Besides Volume Velocity Variety, managing data pipeline has a significant role to play when it comes to availability. The complex part is developing multiple data pipelines to address different use-cases and managing all at one place.
This article explains the usage of an open source platform which can programmatically author, schedule and monitor workflows for data pipelines.
Yes, it is Apache-Airflow developed by Airbnb Engineering
“We chose it because we deal with huge amounts of data. Besides, it sounds really cool.” — Larry Page
Contents
- Introduction
- Insight
- Setup
- Development
- Deployment
- Common shortfalls
- Conclusion
Introduction
Airflow framework can be used to build workflows. A workflow could be anything from a simple linux command to a complex hive queries, a python script to a Docker file. Workflow comprises one or more tasks which are connected by Directed Acyclic Graph. Workflow which is called as DAG in Airflow, can be executed manually or it can be automated with schedulers like cron. Success and failure of DAG can be monitored, controlled and re-triggered. DAG state can be alerted with SMTP, Slack and other systems.
“With data collection, ‘the sooner the better’ is always the best answer.” — Marissa Mayer
“The world is one big data problem. There’s a bit of arrogance in that, and a bit of truth as well.”–Andrew McAfee
Setup
This section explains how to install airflow in MacOS High Sierra
Install Python
Download and install python from official website:
https://www.python.org/downloads/release/python-370/
I am using python 3.6
To test if the installation is successful
python -V
Python 3.6.X
Now install Airflow and its dependencies using pip
pip install apache-airflow==1.9.0
pip install apache-airflow[celery]
pip install mysqlclient
Install RabbitMQ
RabbitMQ website recommends installation via homebrew
https://www.rabbitmq.com/install-homebrew.html
Default username and password for rabbitmq server is guest
brew update
brew install rabbitmq
Add bin path to environment
$ vi .bash_profile
PATH=$PATH:/usr/local/sbin
To start Rabbitmq server in background
rabbitmq-server -detached
To check the status of Rabbitmq server
rabbitmqctl status
Install MySQL
Download MySQL for mac(.dmg) here
https://dev.mysql.com/downloads/mysql/
During installation process, set password for root user (I have selected legacy week password policy)

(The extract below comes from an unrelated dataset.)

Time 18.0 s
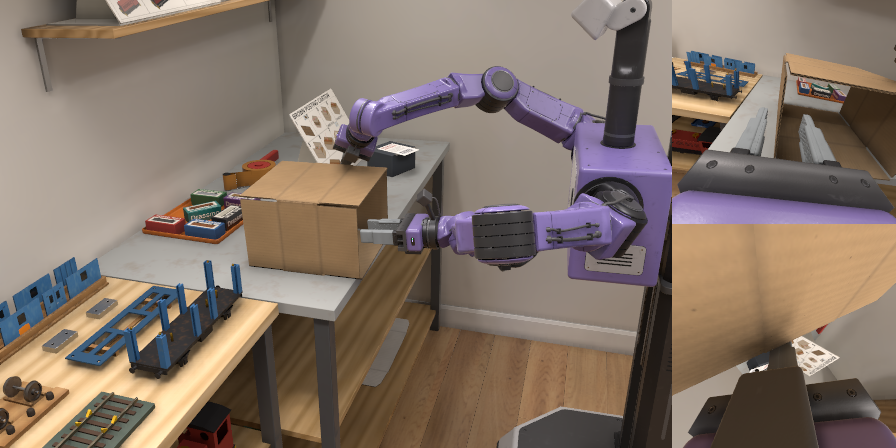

After installation follow these steps to create airflow database
mysql -u root -p
mysql> CREATE DATABASE airflow CHARACTER SET utf8 COLLATE utf8_unicode_ci;
mysql> create user 'airflow'@'localhost' identified by 'airflow';
mysql> grant all privileges on * . * to 'airflow'@'localhost';
mysql> flush privileges;
Initialize Airflow
First we have to initialize airflow with the below command
airflow initdb
This creates airflow directory in home path with cfg files and logs folder. Create dags folder in airflow directory.
mkdir -p ~/airflow/dags/
We have to set these configurations before running our first airflow code
vi ~/airflow/airflow.cfg
executor = CeleryExecutor
sql_alchemy_conn = mysql://airflow:airflow@localhost:3306/airflow
broker_url = amqp://guest:guest@localhost:5672/
Here SequentialExecutor is default executor which can execute one DAG at a time. We use CeleryExecutor to execute multiple DAGs in parallel.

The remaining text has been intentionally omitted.